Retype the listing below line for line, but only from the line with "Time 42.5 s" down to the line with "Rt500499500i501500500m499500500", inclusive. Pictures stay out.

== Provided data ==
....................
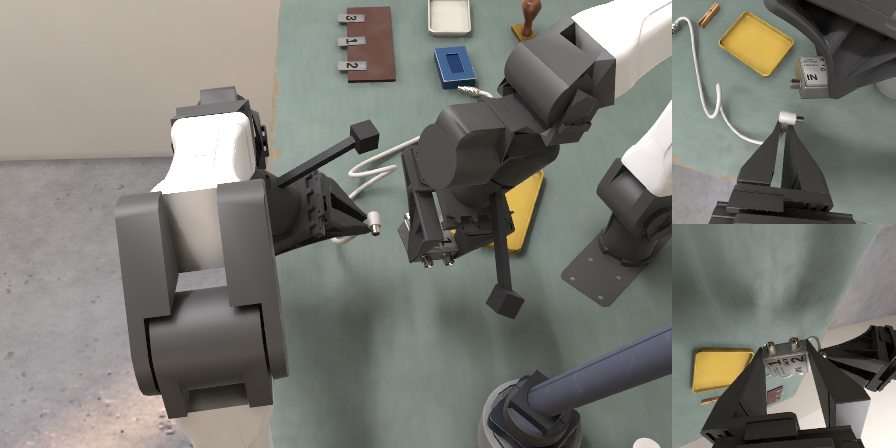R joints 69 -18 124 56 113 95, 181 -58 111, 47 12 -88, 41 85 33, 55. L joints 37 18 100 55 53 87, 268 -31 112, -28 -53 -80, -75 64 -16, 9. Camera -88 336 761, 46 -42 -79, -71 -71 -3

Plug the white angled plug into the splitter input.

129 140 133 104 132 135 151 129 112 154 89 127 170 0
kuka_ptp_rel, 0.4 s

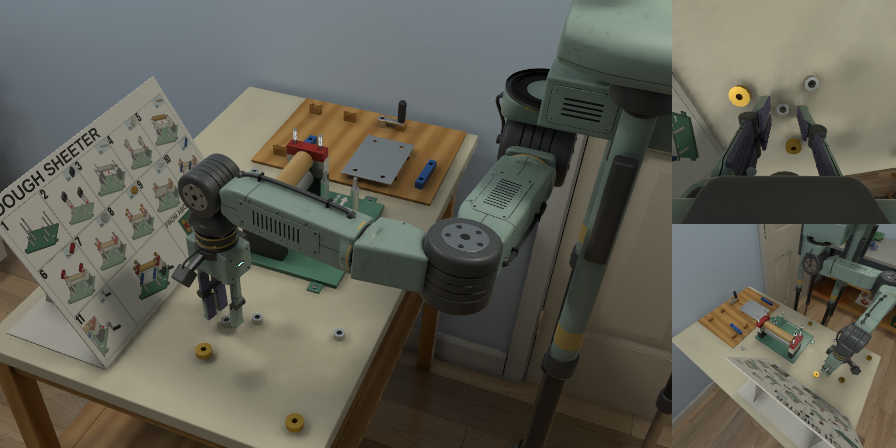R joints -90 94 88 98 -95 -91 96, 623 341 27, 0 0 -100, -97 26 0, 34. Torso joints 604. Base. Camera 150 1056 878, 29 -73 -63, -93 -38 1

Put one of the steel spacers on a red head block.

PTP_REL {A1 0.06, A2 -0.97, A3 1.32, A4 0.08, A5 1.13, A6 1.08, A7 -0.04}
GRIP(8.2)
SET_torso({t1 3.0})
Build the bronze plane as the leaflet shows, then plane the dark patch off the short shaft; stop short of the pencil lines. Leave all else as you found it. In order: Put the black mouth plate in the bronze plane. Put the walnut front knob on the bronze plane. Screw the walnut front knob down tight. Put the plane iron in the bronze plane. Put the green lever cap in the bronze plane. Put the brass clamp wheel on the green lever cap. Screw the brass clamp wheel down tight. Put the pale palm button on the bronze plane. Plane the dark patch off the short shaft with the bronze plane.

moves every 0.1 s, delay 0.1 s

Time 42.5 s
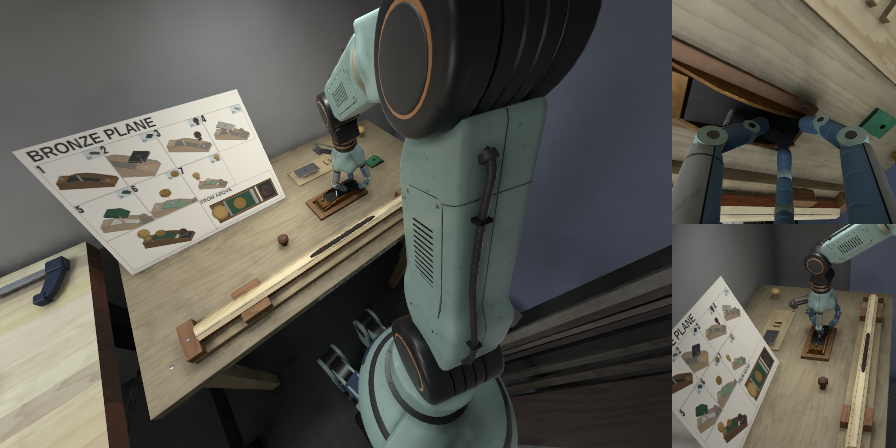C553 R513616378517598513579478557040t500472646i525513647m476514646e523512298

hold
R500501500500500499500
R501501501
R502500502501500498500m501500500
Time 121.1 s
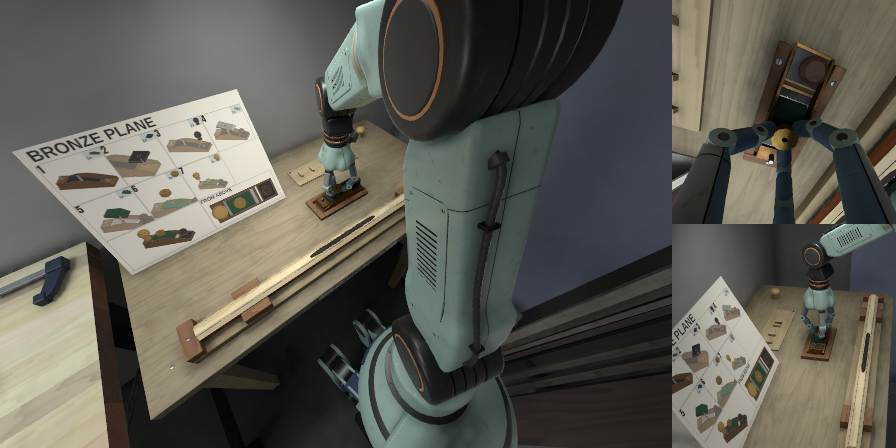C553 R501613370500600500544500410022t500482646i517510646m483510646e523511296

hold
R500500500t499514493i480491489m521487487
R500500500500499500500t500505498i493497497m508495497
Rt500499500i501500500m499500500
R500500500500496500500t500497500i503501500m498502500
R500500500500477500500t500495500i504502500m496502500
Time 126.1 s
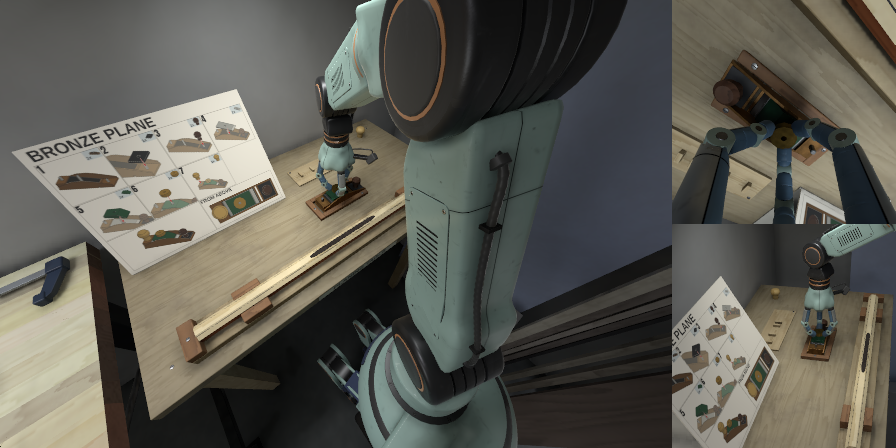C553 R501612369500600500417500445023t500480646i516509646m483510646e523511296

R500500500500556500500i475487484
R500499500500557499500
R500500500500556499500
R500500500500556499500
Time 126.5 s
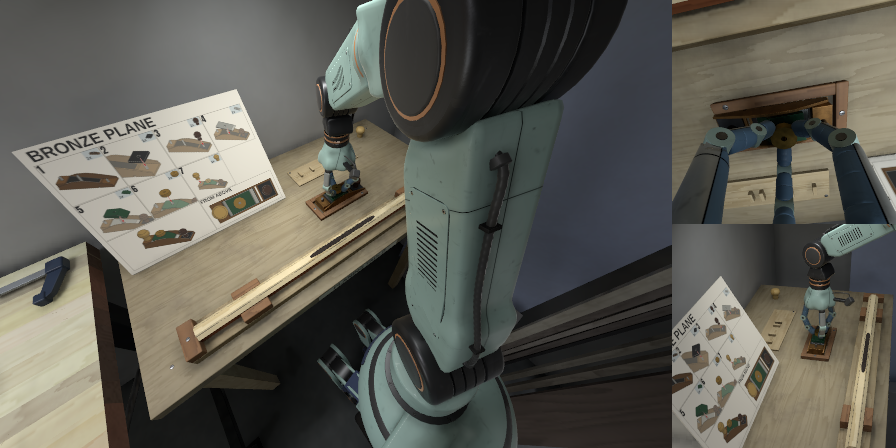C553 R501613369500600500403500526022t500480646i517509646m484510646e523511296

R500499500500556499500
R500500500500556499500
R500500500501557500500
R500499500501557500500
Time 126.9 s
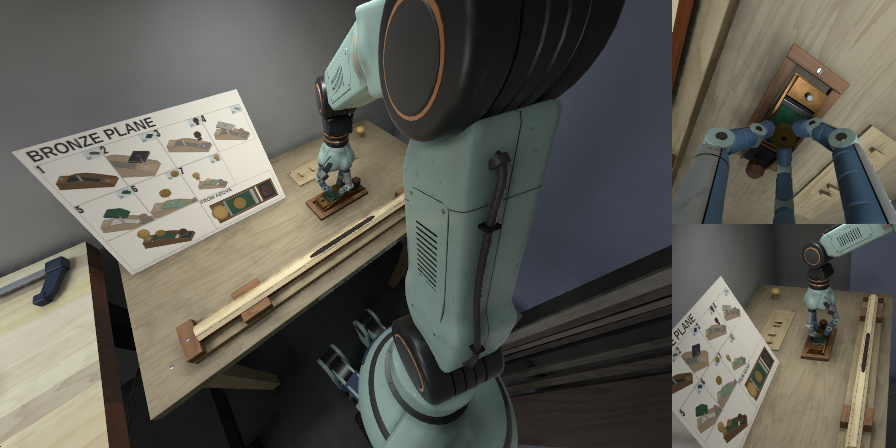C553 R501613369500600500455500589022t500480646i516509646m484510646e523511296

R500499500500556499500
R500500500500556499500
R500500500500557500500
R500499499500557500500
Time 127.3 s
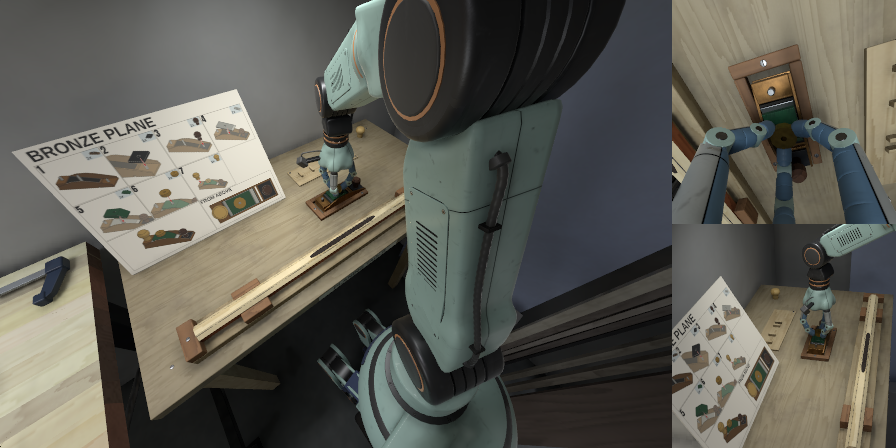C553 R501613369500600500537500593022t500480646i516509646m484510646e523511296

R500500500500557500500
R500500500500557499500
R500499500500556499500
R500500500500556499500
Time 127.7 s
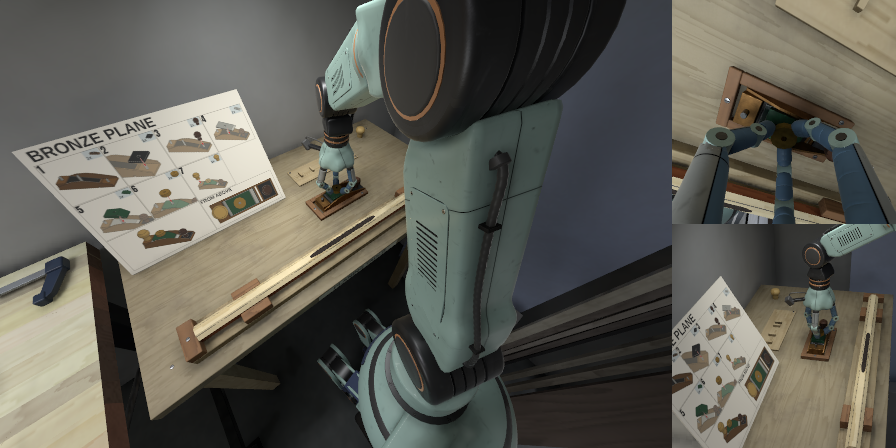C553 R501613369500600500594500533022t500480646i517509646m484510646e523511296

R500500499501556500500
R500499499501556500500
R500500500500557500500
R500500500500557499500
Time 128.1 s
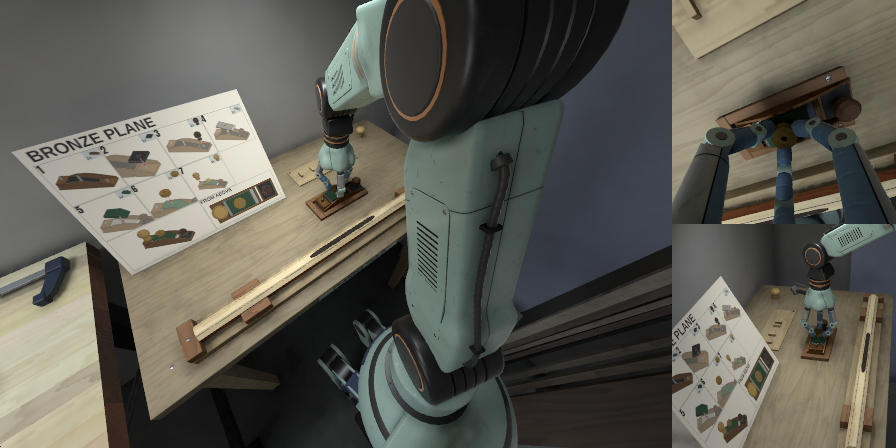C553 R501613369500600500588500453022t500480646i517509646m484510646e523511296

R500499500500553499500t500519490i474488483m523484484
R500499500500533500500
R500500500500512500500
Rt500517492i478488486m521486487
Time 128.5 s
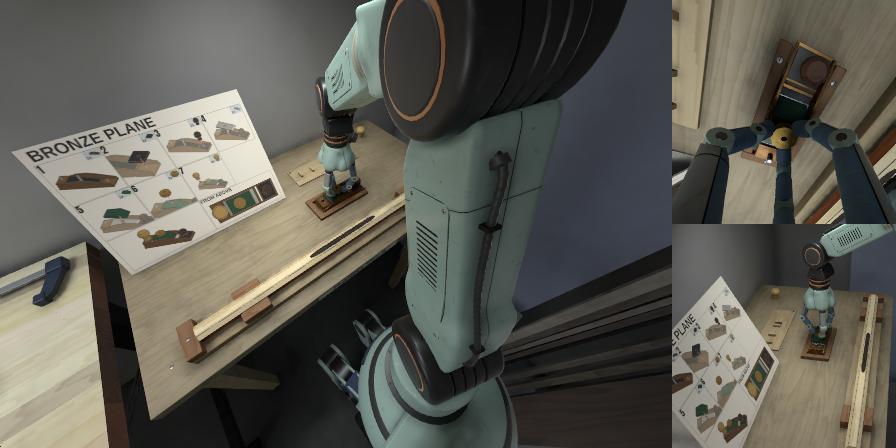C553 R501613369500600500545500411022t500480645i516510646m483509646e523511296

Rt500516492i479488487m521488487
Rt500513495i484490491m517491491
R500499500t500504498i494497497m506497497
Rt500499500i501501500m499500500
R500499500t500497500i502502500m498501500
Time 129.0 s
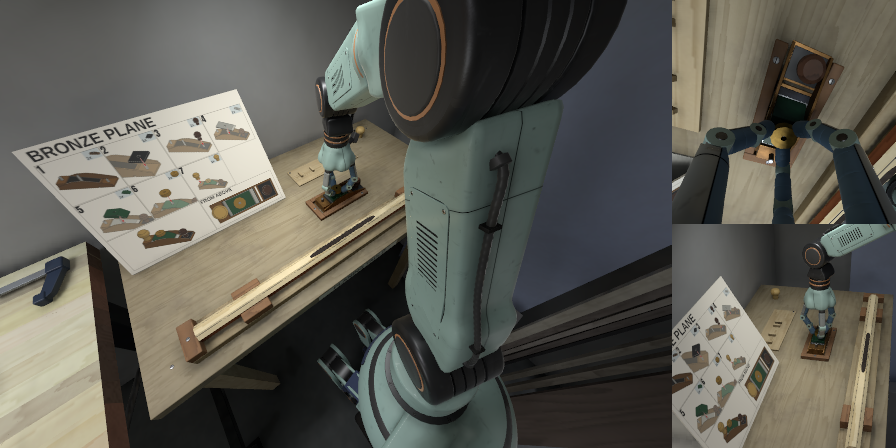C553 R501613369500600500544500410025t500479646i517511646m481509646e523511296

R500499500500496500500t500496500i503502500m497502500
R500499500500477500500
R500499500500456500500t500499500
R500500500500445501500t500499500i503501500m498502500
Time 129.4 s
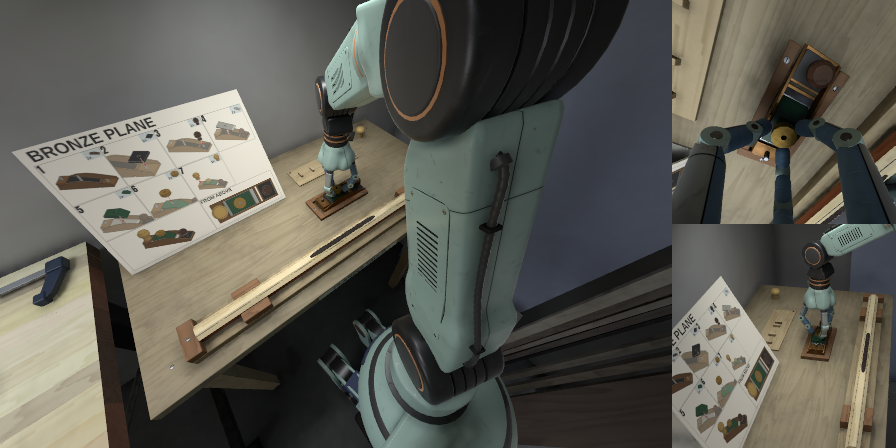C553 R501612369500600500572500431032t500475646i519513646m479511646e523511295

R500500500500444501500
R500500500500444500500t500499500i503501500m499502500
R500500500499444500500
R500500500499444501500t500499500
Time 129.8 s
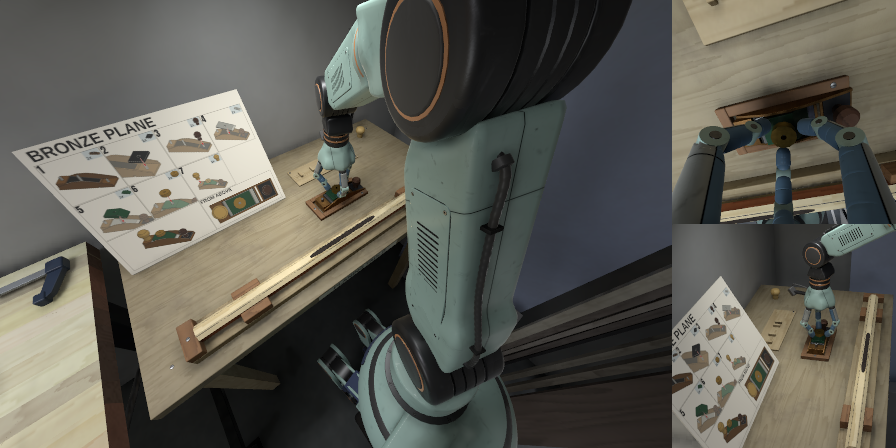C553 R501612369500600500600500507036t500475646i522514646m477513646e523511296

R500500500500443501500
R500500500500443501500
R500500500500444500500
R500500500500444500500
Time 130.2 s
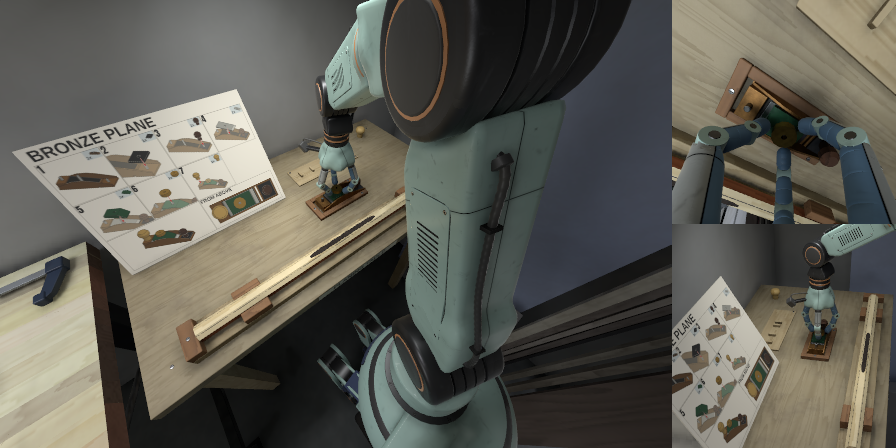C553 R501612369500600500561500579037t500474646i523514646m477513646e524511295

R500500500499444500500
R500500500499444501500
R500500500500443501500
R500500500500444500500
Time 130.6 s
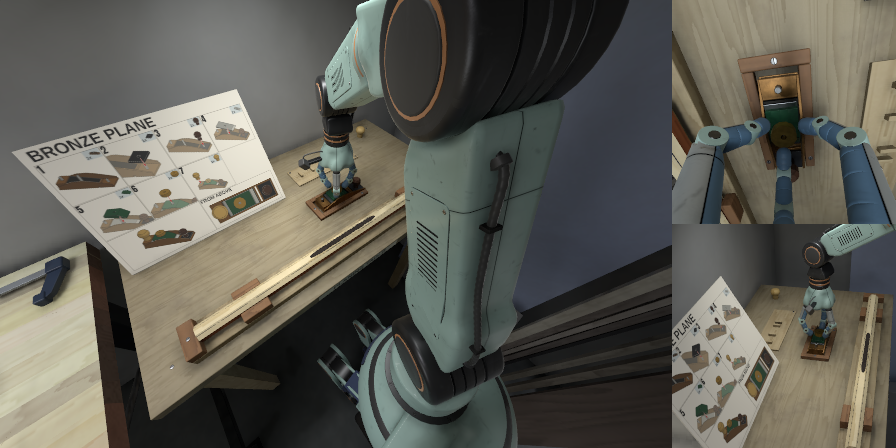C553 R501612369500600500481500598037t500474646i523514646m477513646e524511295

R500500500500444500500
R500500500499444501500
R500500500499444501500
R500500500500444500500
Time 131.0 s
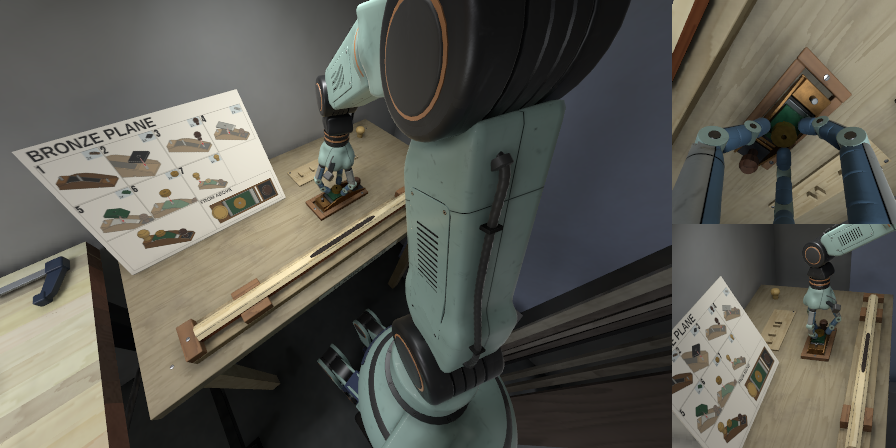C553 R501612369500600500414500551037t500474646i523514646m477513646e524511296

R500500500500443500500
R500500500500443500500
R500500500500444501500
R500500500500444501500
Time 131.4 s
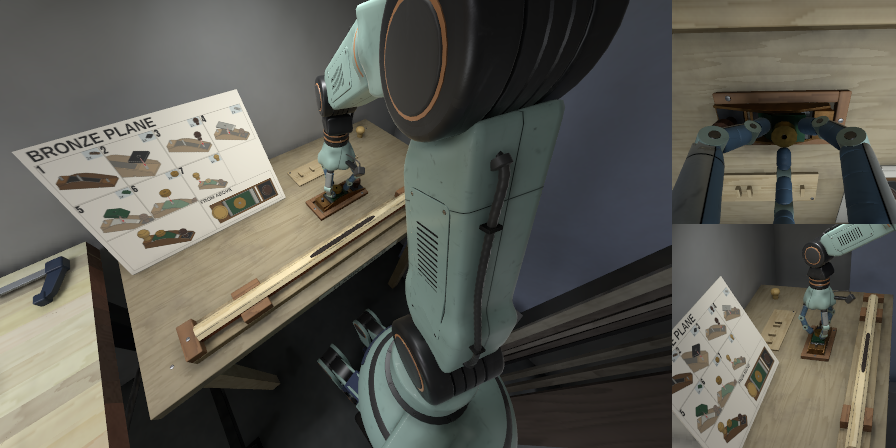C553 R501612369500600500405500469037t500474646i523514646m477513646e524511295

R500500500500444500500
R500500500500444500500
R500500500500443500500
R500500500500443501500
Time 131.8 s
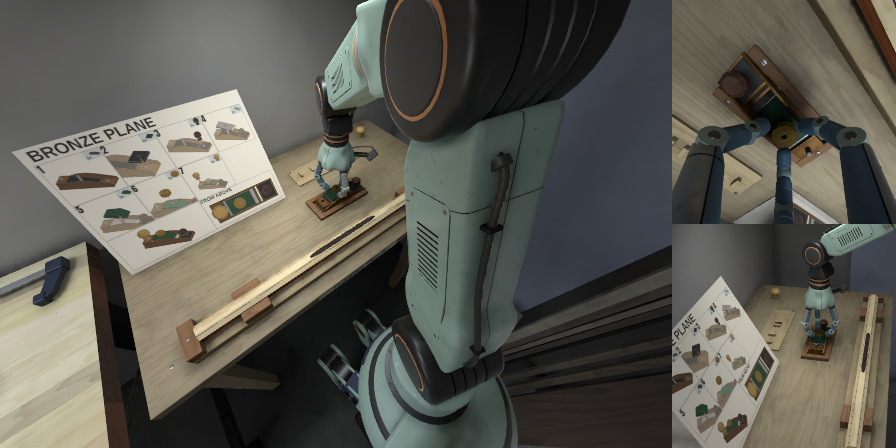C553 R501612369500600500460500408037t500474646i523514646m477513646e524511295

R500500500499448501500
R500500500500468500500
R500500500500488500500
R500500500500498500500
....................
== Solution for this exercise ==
Time 42.5 s
C553 R513616378517598513579478557040t500472646i525513647m476514646e523512298

hold
R500501500500500499500
R501501501
R502500502501500498500m501500500
Time 121.1 s
C553 R501613370500600500544500410022t500482646i517510646m483510646e523511296

hold
R500500500t499514493i480491489m521487487
R500500500500499500500t500505498i493497497m508495497
Rt500499500i501500500m499500500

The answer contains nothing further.